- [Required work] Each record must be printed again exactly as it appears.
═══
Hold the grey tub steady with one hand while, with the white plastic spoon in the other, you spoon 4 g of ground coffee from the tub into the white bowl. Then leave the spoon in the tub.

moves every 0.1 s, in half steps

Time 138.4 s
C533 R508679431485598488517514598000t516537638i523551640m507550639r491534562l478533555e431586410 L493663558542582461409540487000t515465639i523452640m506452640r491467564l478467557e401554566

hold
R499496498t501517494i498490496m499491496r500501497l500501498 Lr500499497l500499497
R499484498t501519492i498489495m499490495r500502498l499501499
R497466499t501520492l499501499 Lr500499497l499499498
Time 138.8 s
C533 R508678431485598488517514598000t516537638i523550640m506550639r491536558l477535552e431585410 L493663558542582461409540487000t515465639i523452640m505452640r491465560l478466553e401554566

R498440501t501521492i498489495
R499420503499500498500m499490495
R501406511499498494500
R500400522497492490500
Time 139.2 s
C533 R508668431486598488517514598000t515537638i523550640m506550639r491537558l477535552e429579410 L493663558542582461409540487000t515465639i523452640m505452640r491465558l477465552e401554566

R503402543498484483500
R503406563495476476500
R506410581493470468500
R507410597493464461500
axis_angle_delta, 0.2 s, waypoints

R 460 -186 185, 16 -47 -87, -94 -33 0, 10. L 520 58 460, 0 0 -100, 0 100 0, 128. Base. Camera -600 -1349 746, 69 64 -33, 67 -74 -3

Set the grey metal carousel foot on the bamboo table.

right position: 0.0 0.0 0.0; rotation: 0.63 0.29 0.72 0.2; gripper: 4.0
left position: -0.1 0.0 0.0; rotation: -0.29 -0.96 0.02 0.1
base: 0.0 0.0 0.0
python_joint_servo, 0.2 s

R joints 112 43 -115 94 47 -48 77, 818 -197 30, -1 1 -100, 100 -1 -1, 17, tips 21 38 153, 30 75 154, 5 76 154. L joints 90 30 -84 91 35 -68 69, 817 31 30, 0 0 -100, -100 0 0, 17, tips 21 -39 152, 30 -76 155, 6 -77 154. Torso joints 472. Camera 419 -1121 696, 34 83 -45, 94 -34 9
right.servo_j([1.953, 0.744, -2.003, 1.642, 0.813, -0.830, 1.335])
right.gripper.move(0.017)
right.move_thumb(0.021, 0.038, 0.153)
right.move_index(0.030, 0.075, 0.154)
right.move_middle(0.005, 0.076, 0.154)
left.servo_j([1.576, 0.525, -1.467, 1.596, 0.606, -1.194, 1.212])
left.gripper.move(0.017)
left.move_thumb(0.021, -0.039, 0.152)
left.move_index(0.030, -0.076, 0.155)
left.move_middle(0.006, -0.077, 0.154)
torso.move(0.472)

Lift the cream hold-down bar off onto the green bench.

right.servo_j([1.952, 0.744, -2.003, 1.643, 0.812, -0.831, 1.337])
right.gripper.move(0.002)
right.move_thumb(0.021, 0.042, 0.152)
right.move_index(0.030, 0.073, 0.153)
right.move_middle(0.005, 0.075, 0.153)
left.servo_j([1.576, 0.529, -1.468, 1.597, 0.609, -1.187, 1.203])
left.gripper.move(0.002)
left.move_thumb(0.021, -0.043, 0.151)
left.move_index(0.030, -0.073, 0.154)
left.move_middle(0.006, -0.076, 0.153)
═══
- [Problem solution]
Hold the grey tub steady with one hand while, with the white plastic spoon in the other, you spoon 4 g of ground coffee from the tub into the white bowl. Then leave the spoon in the tub.

moves every 0.1 s, in half steps

Time 138.4 s
C533 R508679431485598488517514598000t516537638i523551640m507550639r491534562l478533555e431586410 L493663558542582461409540487000t515465639i523452640m506452640r491467564l478467557e401554566

hold
R499496498t501517494i498490496m499491496r500501497l500501498 Lr500499497l500499497
R499484498t501519492i498489495m499490495r500502498l499501499
R497466499t501520492l499501499 Lr500499497l499499498
Time 138.8 s
C533 R508678431485598488517514598000t516537638i523550640m506550639r491536558l477535552e431585410 L493663558542582461409540487000t515465639i523452640m505452640r491465560l478466553e401554566

R498440501t501521492i498489495
R499420503499500498500m499490495
R501406511499498494500
R500400522497492490500
Time 139.2 s
C533 R508668431486598488517514598000t515537638i523550640m506550639r491537558l477535552e429579410 L493663558542582461409540487000t515465639i523452640m505452640r491465558l477465552e401554566

R503402543498484483500
R503406563495476476500
R506410581493470468500
R507410597493464461500
axis_angle_delta, 0.2 s, waypoints

R 460 -186 185, 16 -47 -87, -94 -33 0, 10. L 520 58 460, 0 0 -100, 0 100 0, 128. Base. Camera -600 -1349 746, 69 64 -33, 67 -74 -3

Set the grey metal carousel foot on the bamboo table.

right position: 0.0 0.0 0.0; rotation: 0.63 0.29 0.72 0.2; gripper: 4.0
left position: -0.1 0.0 0.0; rotation: -0.29 -0.96 0.02 0.1
base: 0.0 0.0 0.0
python_joint_servo, 0.2 s

R joints 112 43 -115 94 47 -48 77, 818 -197 30, -1 1 -100, 100 -1 -1, 17, tips 21 38 153, 30 75 154, 5 76 154. L joints 90 30 -84 91 35 -68 69, 817 31 30, 0 0 -100, -100 0 0, 17, tips 21 -39 152, 30 -76 155, 6 -77 154. Torso joints 472. Camera 419 -1121 696, 34 83 -45, 94 -34 9
right.servo_j([1.953, 0.744, -2.003, 1.642, 0.813, -0.830, 1.335])
right.gripper.move(0.017)
right.move_thumb(0.021, 0.038, 0.153)
right.move_index(0.030, 0.075, 0.154)
right.move_middle(0.005, 0.076, 0.154)
left.servo_j([1.576, 0.525, -1.467, 1.596, 0.606, -1.194, 1.212])
left.gripper.move(0.017)
left.move_thumb(0.021, -0.039, 0.152)
left.move_index(0.030, -0.076, 0.155)
left.move_middle(0.006, -0.077, 0.154)
torso.move(0.472)

Lift the cream hold-down bar off onto the green bench.

right.servo_j([1.952, 0.744, -2.003, 1.643, 0.812, -0.831, 1.337])
right.gripper.move(0.002)
right.move_thumb(0.021, 0.042, 0.152)
right.move_index(0.030, 0.073, 0.153)
right.move_middle(0.005, 0.075, 0.153)
left.servo_j([1.576, 0.529, -1.468, 1.597, 0.609, -1.187, 1.203])
left.gripper.move(0.002)
left.move_thumb(0.021, -0.043, 0.151)
left.move_index(0.030, -0.073, 0.154)
left.move_middle(0.006, -0.076, 0.153)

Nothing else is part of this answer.